Lors de son passage dans l'armée soviétique, où il dit avoir atteint le grade de lieutenant, Bout a notamment servi en tant qu’interprète en Angola, pays qui deviendra central dans son activité de vendeur d’armes.

La percée de Viktor Bout dans le business de la guerre intervient peu après, au lendemain de l'effondrement du bloc communiste en 1989-1991, lorsqu’il profite habilement de l’abondance soudaine d’armement qui suit la fin de la guerre froide pour alimenter une série de guerres civiles en Afrique, en Asie et ailleurs.

Avec la désintégration de la flotte aérienne de l'Union soviétique, Bout acquiert tout un escadron d'environ 60 avions militaires basés aux Émirats arabes unis (EAU). Cette impressionnante flotte lui permettra de livrer ses funestes cargaisons dans le monde entier.

Le business avant l'idéologie

Une biographie de 2007 intitulée "Merchant of Death: Guns, Planes, and the Man Who Makes War Possible" par Douglas Farah et Stephen Braun rapporte un certain nombre de détails inédits jusque-là sur l’obscur commerce de Viktor Bout.

Depuis sa base dans l'émirat de Sharjah aux EAU, son empire de trafic d'armes était dissimulé derrière une banale entreprise de logistique.

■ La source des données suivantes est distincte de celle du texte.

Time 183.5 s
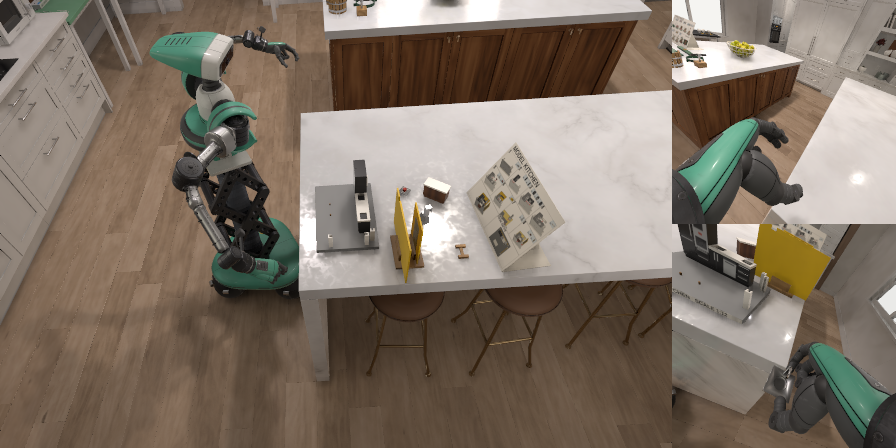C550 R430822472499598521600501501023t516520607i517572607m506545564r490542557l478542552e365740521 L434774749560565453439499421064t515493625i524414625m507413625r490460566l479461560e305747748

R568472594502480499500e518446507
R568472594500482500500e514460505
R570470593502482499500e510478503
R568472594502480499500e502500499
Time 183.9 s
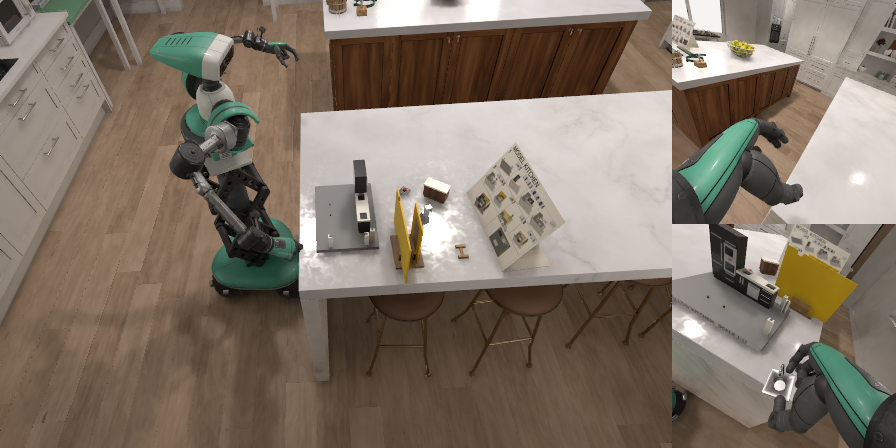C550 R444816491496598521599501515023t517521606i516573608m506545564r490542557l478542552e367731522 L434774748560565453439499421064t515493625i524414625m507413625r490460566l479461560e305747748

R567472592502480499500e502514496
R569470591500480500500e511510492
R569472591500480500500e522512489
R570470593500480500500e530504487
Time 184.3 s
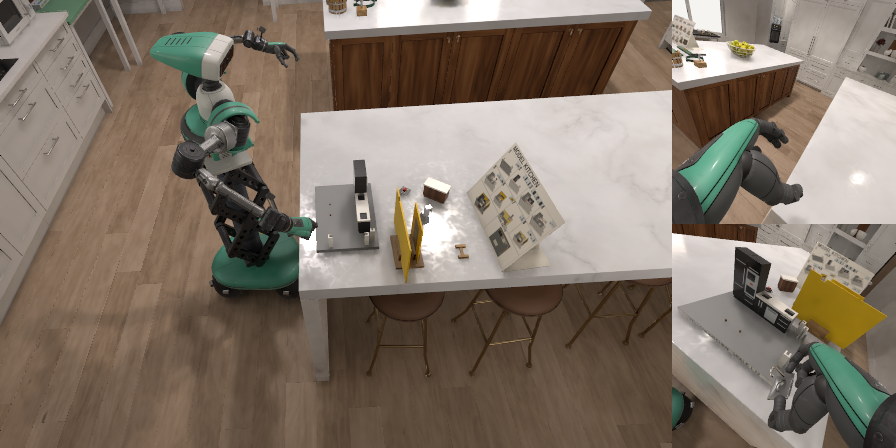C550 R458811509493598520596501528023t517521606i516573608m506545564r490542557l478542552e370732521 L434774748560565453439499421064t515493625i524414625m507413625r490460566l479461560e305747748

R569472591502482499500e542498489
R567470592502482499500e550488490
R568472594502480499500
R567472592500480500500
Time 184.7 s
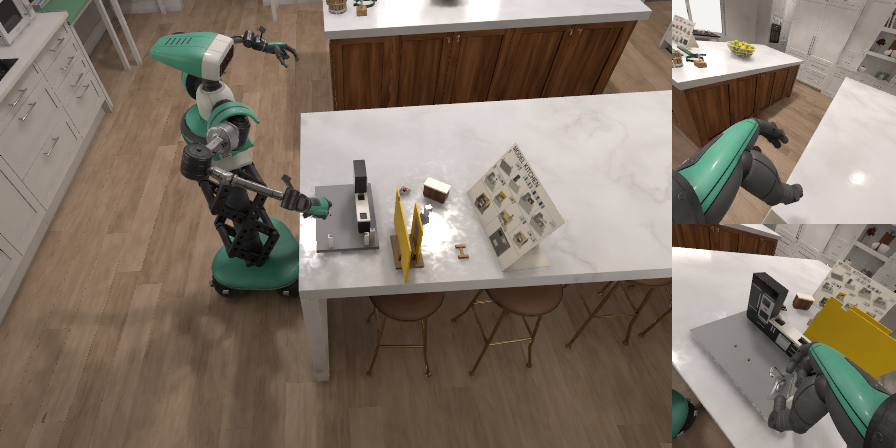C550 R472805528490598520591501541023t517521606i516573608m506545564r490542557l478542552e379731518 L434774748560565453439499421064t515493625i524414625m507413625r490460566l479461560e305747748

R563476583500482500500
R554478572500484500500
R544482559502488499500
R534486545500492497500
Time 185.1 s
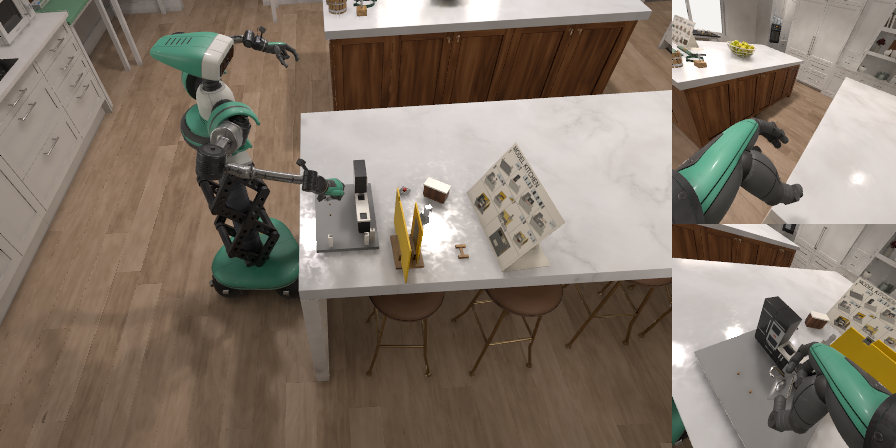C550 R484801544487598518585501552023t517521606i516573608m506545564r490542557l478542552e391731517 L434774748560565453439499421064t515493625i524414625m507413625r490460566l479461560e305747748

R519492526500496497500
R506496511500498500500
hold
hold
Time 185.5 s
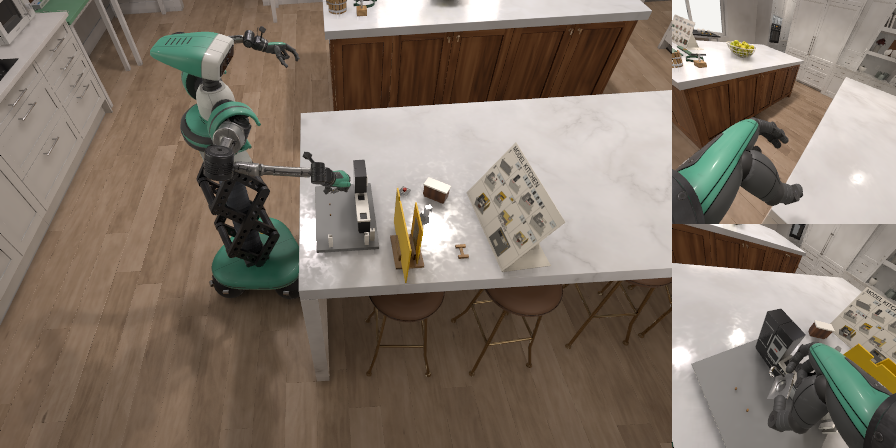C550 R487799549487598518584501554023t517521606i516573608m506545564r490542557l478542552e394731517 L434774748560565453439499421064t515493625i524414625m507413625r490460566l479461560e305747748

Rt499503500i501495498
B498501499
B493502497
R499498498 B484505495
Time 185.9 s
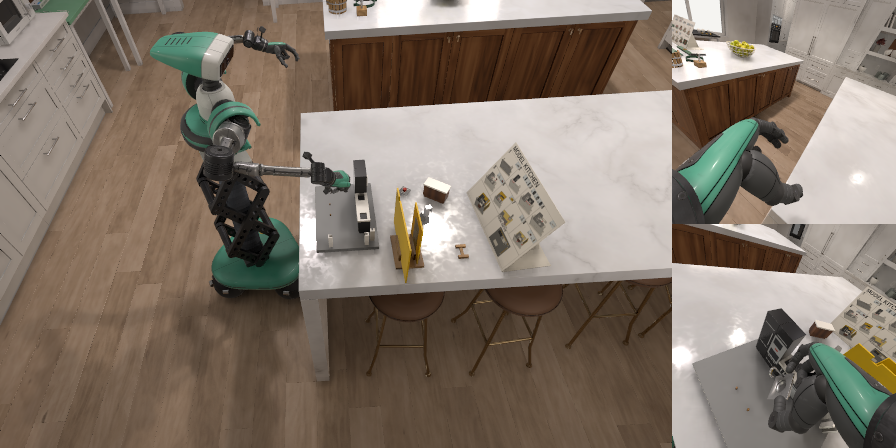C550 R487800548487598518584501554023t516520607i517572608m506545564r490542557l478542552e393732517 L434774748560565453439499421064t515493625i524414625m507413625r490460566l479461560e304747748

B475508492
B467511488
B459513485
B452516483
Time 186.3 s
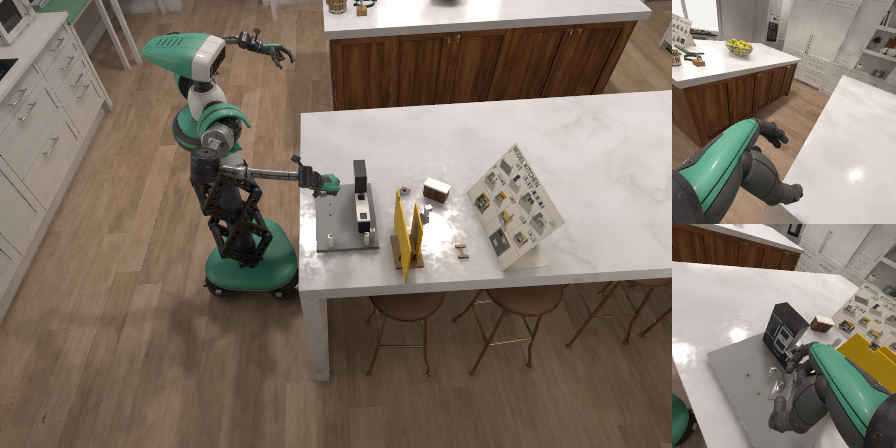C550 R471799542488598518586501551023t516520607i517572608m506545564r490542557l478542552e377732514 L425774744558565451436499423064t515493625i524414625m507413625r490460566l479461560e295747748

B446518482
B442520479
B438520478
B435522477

Lorsqu'il est interrogé, il insiste d’ailleurs systématiquement sur le fait qu'il n’était qu’un simple entrepreneur opérant en toute légalité avec des clients respectables.

Mais celui qui est apparu pour la première fois sur les radars de la CIA dans un rapport décrivant un mystérieux citoyen russe faisant du commerce d'armes en Afrique, s’est trouvé au tournant du millénaire parmi les hommes les plus recherchés au monde.

Manifestement moins sensible aux idéologies qu’à l’appât du gain, il a vendu des armes en Afghanistan aussi bien aux islamistes talibans qu’à leurs ennemis de l'Alliance du Nord pro-occidentale, selon "Merchant of Death".

L’ouvrage biographique affirme également que Bout aurait fourni des armes à l'ancien président libérien et chef de guerre Charles Taylor, qui purge actuellement une peine de 50 ans de prison pour meurtre, viol et terrorisme, et à diverses factions congolaises ainsi qu’au groupe islamiste philippin Abu Sayyaf.

Fin de parcours à Bangkok

Pour faire tomber le "Marchand de mort", il aura fallu une opération d'infiltration très élaborée montée sur plusieurs mois par la Drug Enforcement Administration des États-Unis qui a permis de suivre l’insaisissable Russe à travers plusieurs pays. Et ce jusque dans une chambre de l’hôtel Sofitel Silom à Bangkok, où Bout a été filmé en train d'accepter de vendre, à des agents américains se faisant passer pour des représentants de la guérilla colombienne (FARC), pas moins de 100 missiles sol-air censés être utilisés contre des troupes américaines.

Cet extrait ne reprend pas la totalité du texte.